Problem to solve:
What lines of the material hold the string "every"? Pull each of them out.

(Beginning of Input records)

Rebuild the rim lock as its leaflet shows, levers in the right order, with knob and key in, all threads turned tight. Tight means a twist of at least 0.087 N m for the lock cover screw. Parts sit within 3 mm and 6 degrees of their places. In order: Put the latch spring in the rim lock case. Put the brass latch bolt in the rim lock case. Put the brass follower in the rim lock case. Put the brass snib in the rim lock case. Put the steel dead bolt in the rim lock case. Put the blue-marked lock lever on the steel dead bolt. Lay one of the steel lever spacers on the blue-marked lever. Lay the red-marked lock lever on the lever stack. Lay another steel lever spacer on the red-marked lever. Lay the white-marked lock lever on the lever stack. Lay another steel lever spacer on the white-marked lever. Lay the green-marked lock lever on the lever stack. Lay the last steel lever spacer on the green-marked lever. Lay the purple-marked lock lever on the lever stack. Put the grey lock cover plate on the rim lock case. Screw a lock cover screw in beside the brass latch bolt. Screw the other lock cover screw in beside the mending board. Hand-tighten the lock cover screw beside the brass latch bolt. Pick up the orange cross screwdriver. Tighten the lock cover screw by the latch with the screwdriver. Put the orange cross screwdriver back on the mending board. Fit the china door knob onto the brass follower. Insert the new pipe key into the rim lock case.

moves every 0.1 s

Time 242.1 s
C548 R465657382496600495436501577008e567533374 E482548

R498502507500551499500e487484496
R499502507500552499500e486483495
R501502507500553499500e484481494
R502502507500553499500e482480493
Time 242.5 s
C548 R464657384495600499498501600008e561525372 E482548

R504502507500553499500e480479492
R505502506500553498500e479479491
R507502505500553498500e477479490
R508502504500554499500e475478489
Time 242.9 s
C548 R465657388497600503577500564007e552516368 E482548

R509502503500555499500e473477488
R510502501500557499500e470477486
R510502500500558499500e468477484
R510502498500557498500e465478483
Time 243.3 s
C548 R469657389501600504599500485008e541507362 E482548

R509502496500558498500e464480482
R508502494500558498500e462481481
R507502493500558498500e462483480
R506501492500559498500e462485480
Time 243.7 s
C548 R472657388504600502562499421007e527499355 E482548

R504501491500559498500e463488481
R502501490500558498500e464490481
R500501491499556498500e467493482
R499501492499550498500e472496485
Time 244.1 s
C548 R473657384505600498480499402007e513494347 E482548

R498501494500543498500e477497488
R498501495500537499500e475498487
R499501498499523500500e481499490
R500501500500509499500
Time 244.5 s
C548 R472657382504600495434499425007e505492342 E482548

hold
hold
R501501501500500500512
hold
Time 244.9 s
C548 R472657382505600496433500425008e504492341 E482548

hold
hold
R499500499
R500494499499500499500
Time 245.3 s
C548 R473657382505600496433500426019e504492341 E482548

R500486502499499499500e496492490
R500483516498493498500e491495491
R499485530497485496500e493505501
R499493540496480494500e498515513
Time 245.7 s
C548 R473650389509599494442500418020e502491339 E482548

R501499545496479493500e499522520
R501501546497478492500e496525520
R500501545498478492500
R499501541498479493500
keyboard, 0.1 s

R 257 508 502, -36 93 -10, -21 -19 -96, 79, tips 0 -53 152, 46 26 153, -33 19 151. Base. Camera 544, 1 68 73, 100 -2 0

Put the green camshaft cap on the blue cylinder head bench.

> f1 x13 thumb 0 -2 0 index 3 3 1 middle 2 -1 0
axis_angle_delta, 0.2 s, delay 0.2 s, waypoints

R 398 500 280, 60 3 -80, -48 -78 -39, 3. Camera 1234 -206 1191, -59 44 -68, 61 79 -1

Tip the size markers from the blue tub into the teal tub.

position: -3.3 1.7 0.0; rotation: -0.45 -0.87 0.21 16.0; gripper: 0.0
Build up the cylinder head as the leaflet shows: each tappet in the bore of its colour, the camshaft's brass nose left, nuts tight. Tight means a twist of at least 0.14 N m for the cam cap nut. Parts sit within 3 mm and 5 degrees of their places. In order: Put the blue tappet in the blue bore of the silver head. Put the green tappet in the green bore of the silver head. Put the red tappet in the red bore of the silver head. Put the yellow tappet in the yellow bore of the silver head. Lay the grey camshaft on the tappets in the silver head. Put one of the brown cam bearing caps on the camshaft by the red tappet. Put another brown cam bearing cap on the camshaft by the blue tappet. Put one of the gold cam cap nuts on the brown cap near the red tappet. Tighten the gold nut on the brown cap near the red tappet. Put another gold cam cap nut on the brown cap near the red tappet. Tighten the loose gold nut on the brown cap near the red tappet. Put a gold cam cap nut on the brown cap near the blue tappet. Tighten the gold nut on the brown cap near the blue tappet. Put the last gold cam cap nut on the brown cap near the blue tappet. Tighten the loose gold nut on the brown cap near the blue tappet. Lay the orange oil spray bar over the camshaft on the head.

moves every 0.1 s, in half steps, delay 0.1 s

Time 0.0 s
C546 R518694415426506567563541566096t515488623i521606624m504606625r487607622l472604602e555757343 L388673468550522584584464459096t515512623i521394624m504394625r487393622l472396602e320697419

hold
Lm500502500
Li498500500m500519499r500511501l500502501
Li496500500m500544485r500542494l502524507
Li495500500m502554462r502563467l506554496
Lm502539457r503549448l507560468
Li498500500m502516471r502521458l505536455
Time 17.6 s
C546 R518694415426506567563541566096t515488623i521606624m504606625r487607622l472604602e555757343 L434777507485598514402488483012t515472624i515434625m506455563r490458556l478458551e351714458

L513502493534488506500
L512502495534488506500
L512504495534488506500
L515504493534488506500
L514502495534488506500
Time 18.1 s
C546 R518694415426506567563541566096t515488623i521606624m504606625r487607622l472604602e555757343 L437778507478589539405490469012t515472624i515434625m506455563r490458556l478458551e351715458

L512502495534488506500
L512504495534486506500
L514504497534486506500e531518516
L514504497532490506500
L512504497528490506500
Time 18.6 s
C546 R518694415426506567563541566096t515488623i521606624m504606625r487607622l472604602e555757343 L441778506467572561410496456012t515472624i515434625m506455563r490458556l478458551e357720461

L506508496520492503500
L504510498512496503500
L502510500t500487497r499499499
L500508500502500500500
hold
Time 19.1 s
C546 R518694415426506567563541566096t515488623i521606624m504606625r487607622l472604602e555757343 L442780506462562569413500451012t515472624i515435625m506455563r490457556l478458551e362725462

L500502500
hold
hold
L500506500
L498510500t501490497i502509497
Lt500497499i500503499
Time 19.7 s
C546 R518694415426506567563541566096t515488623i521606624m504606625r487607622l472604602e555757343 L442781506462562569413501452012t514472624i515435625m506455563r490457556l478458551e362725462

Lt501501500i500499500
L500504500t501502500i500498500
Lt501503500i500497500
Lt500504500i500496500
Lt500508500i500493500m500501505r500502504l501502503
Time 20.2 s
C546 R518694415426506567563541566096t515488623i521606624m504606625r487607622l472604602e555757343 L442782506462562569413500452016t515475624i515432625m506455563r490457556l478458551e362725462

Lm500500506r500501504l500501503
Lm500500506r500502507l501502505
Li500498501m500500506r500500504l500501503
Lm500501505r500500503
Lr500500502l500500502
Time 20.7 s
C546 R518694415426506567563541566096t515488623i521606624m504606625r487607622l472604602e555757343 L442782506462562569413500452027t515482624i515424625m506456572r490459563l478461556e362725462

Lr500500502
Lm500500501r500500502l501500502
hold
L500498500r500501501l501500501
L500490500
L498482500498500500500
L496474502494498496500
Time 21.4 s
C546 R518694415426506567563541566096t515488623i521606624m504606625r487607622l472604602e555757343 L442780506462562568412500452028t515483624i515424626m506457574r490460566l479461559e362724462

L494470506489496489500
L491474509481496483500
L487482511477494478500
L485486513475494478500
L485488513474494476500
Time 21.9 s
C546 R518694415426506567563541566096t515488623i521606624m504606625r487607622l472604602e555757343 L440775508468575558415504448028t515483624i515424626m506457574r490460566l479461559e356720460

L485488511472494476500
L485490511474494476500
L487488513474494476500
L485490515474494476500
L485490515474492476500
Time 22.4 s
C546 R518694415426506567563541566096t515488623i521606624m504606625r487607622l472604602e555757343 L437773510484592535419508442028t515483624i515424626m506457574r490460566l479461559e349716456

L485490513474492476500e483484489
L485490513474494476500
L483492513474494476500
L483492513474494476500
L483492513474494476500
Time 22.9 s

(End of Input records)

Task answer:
moves every 0.1 s
moves every 0.1 s, in half steps, delay 0.1 s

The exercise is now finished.